X, y, centers = make_blobs(n_samples=[25, 50, 200], cluster_std=[
                           0.1, 0.1, 0.2], centers=[(0.1, 0.5), (0.4, 0), (0.6, 0.6)], return_centers=True)
plt.scatter(X[:, 0], X[:, 1], c=y)
plt.plot(centers[:, 0], centers[:, 1], 'ro')
[<matplotlib.lines.Line2D at 0x7fcdc818e990>]

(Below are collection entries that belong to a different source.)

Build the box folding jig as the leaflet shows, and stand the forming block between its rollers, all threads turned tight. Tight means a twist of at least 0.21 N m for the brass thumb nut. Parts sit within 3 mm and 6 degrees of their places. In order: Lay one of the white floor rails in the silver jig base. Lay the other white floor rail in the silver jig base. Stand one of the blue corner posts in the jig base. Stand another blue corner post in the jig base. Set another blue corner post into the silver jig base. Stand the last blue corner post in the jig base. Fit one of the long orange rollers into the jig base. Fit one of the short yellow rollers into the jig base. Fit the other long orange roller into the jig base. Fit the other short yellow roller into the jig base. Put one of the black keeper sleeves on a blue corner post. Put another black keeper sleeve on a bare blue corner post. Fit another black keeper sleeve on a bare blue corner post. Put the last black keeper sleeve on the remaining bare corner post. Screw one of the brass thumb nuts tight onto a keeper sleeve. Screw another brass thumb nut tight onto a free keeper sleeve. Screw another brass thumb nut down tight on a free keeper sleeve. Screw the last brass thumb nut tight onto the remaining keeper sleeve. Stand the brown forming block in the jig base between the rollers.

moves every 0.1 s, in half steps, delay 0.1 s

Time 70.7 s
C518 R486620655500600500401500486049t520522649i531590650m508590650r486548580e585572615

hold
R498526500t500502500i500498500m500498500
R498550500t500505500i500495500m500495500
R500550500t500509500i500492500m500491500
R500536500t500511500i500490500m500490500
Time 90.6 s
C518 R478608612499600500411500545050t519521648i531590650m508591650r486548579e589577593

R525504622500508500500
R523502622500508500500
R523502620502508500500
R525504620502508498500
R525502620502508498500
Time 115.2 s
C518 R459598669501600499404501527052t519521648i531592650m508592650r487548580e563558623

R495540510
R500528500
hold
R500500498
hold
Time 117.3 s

_images/eb177920b0d7e864f70998145d14f8d6455d829d470022d92aea4e735f88342f.png
labels, centroids = kmeans(X, 3)
plt.scatter(X[:, 0], X[:, 1], c=labels)
plt.plot(centroids[:, 0], centroids[:, 1], 'go')
Converged after 9 iterations
[<matplotlib.lines.Line2D at 0x7fcdc8201fd0>]
_images/70b2ec1235393ef8bc3ebb44b58187de16a9344fb022111faf648cb8de259825.png

As you can see, k-means does not handle non-spherical data well and skewed data might also create a problem.

Nevertheless its simplicity and ease of use is often one of the first choices to cluster data. There are excellent libraries for this available.